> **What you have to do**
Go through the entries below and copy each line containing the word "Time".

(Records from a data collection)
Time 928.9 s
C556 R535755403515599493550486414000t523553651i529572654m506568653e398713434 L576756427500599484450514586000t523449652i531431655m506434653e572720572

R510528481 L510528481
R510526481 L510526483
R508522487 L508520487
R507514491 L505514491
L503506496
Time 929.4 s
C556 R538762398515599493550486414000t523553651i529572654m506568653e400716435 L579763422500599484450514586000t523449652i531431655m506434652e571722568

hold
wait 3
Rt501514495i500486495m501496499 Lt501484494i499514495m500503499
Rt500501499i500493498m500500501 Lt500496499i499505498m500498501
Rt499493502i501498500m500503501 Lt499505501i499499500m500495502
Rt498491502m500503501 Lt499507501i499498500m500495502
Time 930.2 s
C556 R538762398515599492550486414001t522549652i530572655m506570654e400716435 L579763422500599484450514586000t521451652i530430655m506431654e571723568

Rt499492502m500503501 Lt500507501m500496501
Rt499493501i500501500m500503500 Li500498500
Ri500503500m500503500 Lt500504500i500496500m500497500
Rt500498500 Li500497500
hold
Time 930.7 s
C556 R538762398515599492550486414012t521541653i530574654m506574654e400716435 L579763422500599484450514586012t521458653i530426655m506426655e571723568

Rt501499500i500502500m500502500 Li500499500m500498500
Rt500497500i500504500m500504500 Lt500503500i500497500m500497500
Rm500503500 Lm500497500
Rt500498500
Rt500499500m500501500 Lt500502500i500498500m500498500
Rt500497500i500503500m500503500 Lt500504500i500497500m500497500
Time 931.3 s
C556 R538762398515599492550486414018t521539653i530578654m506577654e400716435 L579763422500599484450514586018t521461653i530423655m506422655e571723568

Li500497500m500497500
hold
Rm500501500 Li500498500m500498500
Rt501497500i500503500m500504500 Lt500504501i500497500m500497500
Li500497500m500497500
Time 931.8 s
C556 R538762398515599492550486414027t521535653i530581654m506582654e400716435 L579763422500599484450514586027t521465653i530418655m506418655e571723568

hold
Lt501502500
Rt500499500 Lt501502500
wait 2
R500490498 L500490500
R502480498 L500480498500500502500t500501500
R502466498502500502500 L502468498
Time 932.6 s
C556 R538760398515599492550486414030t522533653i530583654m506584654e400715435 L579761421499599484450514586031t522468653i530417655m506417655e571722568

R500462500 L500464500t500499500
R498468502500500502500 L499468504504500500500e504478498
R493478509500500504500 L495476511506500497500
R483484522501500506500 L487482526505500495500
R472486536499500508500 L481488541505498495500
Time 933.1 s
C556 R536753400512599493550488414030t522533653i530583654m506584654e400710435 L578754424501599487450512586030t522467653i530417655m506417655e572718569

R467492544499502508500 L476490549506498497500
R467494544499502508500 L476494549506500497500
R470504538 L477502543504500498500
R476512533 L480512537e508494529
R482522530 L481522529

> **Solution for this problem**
Time 928.9 s
Time 929.4 s
Time 930.2 s
Time 930.7 s
Time 931.3 s
Time 931.8 s
Time 932.6 s
Time 933.1 s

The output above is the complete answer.